I have posted previously about the Destiny USA debacle, wherein the IRS is auditing a "green" shopping center project that failed to meet its sustainability obligations that qualified it for tax exempt bonds.
Now, according to the Boston Globe, a solar manufacturing plant in Massachusetts that received $4.5 million in property tax abatements will have to pay back a portion of the money.
On Thursday, the Economic Assistance Coordinating Council, the state board charged with overseeing the tax breaks, unanimously voted to cut short Evergreen’s 20-year property tax break, originally estimated to be worth $15 million, and voided another $7.5 million in state tax credits after the company eliminated the hundreds of jobs it promised to create and retain in Devens.
Out of the $4.5 million in property tax breaks they have received to date, Evergreen will only have to repay the current year’s value, about $1.5 million, and in addition to the property tax breaks, the now almost defunct solar manufacturer also received over $21 million in other grants, the fate of which is uncertain.

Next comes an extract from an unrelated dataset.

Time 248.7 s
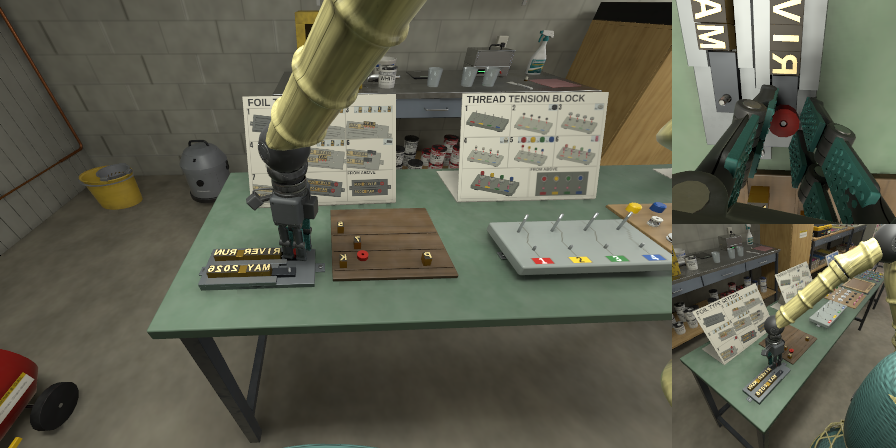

A question which occurs to me is why didn’t the government pull the plug sooner? At this point, it may be all but impossible to recoup the public investment. To the extent that the public is taking a position in green companies (or any companies, for that matter), someone should be watching to guard the public’s investment. As early as 2009, the writing was on the wall for Evergreen. According to their 2009 Annual Report:
We cannot assure you that our business will generate sufficient cash flows from operations, or that future borrowings will be available to us in amounts sufficient and on terms reasonable to us to support our liquidity needs. If we are not able to generate sufficient cash flow to service our debt obligations, we may need to refinance or restructure our debt, including our senior convertible notes, sell assets, reduce or delay capital investments, or seek to raise additional capital. We may incur additional indebtedness. If we do so, our increased debt service requirements may adversely affect our ability to meet our payment obligations on our currently outstanding senior convertible notes and otherwise successfully grow and operate our business.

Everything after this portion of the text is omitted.